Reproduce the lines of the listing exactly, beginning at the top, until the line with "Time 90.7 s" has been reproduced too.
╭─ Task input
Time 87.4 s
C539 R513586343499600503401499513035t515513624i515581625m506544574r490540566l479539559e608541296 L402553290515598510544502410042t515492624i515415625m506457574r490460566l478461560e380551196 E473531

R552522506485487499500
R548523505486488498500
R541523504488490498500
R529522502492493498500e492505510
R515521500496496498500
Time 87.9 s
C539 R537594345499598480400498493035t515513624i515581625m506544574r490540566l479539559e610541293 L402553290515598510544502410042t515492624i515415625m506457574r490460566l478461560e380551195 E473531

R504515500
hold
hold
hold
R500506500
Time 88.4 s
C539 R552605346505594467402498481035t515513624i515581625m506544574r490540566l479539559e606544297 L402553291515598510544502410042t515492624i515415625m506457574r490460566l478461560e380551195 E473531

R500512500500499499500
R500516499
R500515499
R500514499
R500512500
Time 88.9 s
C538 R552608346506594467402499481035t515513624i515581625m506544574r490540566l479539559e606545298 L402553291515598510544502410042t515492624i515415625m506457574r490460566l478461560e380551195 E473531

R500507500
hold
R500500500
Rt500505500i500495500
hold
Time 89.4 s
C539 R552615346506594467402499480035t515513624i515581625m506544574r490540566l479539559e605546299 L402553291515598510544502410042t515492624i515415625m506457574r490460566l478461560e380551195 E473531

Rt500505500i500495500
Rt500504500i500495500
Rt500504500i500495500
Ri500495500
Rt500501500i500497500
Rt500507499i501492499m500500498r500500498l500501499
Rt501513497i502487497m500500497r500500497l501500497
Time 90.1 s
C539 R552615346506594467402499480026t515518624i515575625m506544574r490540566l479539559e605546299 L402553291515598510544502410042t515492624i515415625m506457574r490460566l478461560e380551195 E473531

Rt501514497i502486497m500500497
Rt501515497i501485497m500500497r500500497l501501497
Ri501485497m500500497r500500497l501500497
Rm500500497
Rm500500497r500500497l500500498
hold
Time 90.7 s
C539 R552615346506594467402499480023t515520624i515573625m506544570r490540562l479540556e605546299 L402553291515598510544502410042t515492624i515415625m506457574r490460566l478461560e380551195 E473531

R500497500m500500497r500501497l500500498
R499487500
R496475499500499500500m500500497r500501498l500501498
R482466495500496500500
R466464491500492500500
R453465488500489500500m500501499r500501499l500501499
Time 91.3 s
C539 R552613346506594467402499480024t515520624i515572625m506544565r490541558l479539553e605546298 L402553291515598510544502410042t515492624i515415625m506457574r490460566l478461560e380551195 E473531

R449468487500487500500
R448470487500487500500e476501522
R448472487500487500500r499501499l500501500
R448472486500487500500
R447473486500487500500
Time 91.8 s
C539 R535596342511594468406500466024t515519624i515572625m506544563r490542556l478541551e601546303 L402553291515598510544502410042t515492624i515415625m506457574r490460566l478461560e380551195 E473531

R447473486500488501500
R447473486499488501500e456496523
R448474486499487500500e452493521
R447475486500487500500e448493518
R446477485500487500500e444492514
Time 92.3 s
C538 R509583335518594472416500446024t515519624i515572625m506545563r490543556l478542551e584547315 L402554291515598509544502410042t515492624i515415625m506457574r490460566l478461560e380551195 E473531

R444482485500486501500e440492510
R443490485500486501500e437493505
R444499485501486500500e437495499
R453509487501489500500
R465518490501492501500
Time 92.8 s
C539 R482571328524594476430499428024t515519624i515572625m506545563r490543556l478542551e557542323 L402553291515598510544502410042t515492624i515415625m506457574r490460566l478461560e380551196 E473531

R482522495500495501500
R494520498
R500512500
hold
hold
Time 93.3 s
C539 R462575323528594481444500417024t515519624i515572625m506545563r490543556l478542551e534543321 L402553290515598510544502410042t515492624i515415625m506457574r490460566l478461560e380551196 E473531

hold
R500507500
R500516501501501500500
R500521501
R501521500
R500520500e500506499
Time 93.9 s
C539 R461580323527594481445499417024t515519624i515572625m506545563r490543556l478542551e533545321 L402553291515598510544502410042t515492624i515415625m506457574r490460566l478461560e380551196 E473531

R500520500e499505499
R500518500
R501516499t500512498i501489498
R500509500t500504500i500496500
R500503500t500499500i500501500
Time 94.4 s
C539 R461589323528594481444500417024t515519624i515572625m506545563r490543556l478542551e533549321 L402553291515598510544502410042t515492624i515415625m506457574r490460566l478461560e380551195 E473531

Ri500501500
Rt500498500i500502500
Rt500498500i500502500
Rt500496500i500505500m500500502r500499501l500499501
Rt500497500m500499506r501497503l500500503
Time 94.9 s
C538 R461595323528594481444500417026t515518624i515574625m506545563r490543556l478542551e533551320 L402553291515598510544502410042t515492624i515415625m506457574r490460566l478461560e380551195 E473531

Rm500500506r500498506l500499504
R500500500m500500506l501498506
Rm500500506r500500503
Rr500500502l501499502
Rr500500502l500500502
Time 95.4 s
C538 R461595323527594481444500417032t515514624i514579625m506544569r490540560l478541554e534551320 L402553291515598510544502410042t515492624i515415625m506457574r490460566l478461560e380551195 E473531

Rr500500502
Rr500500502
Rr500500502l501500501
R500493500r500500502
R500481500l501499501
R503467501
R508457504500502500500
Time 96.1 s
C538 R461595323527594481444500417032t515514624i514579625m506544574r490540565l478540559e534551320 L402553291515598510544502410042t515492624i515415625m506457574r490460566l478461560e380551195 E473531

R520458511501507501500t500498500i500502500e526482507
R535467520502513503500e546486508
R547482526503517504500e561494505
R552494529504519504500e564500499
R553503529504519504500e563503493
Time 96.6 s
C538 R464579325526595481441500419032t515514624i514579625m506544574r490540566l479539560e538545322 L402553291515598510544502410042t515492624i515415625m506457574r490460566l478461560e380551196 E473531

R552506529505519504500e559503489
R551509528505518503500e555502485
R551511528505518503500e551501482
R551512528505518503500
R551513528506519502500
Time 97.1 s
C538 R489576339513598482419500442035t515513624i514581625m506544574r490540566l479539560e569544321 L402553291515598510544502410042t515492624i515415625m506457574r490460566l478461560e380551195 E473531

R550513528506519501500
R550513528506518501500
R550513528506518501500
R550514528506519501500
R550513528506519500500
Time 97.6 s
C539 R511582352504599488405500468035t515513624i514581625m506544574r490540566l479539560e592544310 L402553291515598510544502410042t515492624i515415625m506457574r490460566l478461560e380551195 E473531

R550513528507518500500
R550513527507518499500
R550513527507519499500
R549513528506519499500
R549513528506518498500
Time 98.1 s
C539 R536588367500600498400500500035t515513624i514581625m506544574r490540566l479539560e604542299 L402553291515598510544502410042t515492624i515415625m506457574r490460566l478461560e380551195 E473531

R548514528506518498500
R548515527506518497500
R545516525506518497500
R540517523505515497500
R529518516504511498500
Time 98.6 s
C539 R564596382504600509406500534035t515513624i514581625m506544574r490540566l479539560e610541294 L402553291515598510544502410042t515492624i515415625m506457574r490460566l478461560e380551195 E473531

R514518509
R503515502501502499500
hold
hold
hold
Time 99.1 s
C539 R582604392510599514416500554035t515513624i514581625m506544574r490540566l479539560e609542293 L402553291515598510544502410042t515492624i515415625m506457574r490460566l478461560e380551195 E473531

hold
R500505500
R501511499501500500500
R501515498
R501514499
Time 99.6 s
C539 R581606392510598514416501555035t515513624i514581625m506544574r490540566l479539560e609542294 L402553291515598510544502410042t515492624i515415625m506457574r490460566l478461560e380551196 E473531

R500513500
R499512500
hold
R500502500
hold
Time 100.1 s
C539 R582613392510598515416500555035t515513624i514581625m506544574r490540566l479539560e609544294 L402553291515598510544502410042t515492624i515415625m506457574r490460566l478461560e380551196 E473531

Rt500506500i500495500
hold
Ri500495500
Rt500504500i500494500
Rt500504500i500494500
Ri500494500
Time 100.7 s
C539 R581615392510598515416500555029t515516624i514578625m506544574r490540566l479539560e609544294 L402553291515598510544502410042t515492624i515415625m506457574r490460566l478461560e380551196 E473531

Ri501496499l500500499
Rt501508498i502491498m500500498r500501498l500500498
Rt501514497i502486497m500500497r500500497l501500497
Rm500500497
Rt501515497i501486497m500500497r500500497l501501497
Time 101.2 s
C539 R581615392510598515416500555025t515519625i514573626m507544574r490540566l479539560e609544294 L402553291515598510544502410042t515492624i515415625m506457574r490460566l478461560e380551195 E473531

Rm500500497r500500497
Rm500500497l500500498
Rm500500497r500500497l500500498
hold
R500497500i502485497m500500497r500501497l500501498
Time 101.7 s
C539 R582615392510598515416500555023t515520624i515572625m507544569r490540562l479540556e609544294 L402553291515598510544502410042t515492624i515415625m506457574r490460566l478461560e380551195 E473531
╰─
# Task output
Time 87.4 s
C539 R513586343499600503401499513035t515513624i515581625m506544574r490540566l479539559e608541296 L402553290515598510544502410042t515492624i515415625m506457574r490460566l478461560e380551196 E473531

R552522506485487499500
R548523505486488498500
R541523504488490498500
R529522502492493498500e492505510
R515521500496496498500
Time 87.9 s
C539 R537594345499598480400498493035t515513624i515581625m506544574r490540566l479539559e610541293 L402553290515598510544502410042t515492624i515415625m506457574r490460566l478461560e380551195 E473531

R504515500
hold
hold
hold
R500506500
Time 88.4 s
C539 R552605346505594467402498481035t515513624i515581625m506544574r490540566l479539559e606544297 L402553291515598510544502410042t515492624i515415625m506457574r490460566l478461560e380551195 E473531

R500512500500499499500
R500516499
R500515499
R500514499
R500512500
Time 88.9 s
C538 R552608346506594467402499481035t515513624i515581625m506544574r490540566l479539559e606545298 L402553291515598510544502410042t515492624i515415625m506457574r490460566l478461560e380551195 E473531

R500507500
hold
R500500500
Rt500505500i500495500
hold
Time 89.4 s
C539 R552615346506594467402499480035t515513624i515581625m506544574r490540566l479539559e605546299 L402553291515598510544502410042t515492624i515415625m506457574r490460566l478461560e380551195 E473531

Rt500505500i500495500
Rt500504500i500495500
Rt500504500i500495500
Ri500495500
Rt500501500i500497500
Rt500507499i501492499m500500498r500500498l500501499
Rt501513497i502487497m500500497r500500497l501500497
Time 90.1 s
C539 R552615346506594467402499480026t515518624i515575625m506544574r490540566l479539559e605546299 L402553291515598510544502410042t515492624i515415625m506457574r490460566l478461560e380551195 E473531

Rt501514497i502486497m500500497
Rt501515497i501485497m500500497r500500497l501501497
Ri501485497m500500497r500500497l501500497
Rm500500497
Rm500500497r500500497l500500498
hold
Time 90.7 s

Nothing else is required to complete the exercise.